The unprocessed Gag precursor from HIV-1, when expressed in recombinant baculovirus-infected insect cells, is targeted to the plasma membrane and assembles in 100-120 nm particles budding from the cell surface. This process mimics HIV immature particle formation and is dependent on myristoylation of the N-terminal glycine, as deletion of the latter results in particle accumulation in the cytoplasm and, interestingly, in the nucleus, pointing to a potential role of this non-fatty-acid-acylated species in the viral life cycle. Inclusion of the pol gene in the construct results in efficient processing of Pr55gag and a pronounced decrease in particle formation. Deletion of the C terminus (p16) of the Gag precursor, including the finger domains, abolishes particle assembly, but membrane targeting and evagination still occur. Heterologous expression in insect cells may prove very useful for the study of the molecular events leading to retroviral particle morphogenesis.

The GAG precursor of simian immunodeficiency virus assembles into virus-like particles.

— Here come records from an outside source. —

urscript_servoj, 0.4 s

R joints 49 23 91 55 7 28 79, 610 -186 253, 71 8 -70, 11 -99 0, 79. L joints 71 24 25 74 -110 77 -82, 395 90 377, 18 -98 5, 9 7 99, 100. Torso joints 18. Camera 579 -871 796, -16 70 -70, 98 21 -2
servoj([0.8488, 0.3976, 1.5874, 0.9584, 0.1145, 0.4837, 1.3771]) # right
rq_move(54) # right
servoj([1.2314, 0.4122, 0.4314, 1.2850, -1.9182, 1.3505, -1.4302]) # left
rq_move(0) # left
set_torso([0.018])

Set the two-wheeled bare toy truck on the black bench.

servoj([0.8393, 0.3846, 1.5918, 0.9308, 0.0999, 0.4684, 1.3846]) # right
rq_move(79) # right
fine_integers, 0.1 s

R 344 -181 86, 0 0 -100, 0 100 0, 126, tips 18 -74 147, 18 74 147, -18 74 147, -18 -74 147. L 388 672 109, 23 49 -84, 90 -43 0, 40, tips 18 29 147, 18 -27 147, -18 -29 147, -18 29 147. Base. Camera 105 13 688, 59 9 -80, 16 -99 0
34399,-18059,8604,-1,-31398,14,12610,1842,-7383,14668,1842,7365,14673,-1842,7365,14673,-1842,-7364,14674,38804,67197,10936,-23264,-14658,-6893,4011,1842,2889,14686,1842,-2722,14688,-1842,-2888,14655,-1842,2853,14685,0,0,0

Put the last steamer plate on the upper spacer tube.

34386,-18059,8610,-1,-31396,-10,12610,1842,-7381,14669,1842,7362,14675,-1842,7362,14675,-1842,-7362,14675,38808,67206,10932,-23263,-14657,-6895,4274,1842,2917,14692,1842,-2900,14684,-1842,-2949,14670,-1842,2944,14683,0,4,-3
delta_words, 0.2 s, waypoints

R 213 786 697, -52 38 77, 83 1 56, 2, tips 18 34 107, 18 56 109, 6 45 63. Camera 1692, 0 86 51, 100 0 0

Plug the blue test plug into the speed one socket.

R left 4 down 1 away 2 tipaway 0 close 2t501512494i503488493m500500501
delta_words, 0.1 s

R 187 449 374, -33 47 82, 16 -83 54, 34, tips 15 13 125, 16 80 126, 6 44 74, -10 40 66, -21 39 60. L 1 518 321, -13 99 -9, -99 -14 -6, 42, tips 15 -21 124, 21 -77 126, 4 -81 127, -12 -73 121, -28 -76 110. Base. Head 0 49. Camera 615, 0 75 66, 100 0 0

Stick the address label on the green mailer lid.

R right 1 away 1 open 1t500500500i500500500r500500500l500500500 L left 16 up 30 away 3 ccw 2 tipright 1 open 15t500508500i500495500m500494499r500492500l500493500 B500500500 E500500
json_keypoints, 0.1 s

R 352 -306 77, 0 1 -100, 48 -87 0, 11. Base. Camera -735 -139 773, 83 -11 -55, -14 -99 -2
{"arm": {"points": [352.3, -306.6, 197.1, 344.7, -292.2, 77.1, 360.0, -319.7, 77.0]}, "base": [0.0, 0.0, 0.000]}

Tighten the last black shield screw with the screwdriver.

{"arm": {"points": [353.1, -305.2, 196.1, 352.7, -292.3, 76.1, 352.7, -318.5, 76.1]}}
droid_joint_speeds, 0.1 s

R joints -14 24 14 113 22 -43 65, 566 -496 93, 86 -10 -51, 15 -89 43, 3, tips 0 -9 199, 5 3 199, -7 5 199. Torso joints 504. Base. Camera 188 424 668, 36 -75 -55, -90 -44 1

To examine the potential role of the GAG precursor polyprotein in morphogenesis and assembly of the simian immunodeficiency virus (SIV), we have expressed the gag gene of SIVMac using a baculovirus expression vector. Infection of insect cells with recombinant virus containing the entire gag gene results in high expression of the GAG precursor protein, Pr57gag. The recombinant protein is myristylated and is released in the culture supernatant in an insoluble particulate form. A point mutation in the N-terminal glycine codon (Gly----Ala) inhibits myristylation. This mutated product is highly expressed but is not found in the culture supernatant. Electron microscopy and immunogold labelling of infected cells show that the native Pr57gag protein assembles into 100-120 nm virus-like particles that bud from the cell plasma membrane and are released in the culture supernatant. The unmyristylated protein also assembles into particulate structures which only accumulate inside the cells. These results demonstrate that the unprocessed GAG precursor of SIV can spontaneously assemble into particles in the absence of other viral proteins. Myristylation of the Pr57gag precursor is necessary for its association with the cell plasma membrane, for budding and for extracellular release.

The HIV-1 Gag precursor Pr55gag synthesized in yeast is myristoylated and targeted to the plasma membrane.

Myristoylation of the Pr65gag protein from Moloney murine leukemia virus has been shown to be essential for virus particle formation [Rein et al., Proc. Natl. Acad. Sci. USA 83 (1986) 7246-7250], and by analogy, myristoylation of the human immunodeficiency virus (HIV) Gag precursor could possibly play a similar role. We have investigated the expression and myristoylation of the complete HIV Gag precursor Pr55gag in yeast, the subcellular localization of that protein, and the contribution of the myristoyl-glycine residue to this localization. Immunogold labelling of myristoylated Pr55gage with antibodies directed against HIV Gag products was apparent in the vicinity of the plasma membrane. On the contrary, non-myristoylated derivatives of Pr55gag were only detected in relatively well-defined regions of the cytoplasm. These results show that targeting and accumulation of the HIV Gag precursor, Pr55gag, at the plasma membrane occurs in yeast in the absence of other viral components and requires the N-myristoyl-glycine residue.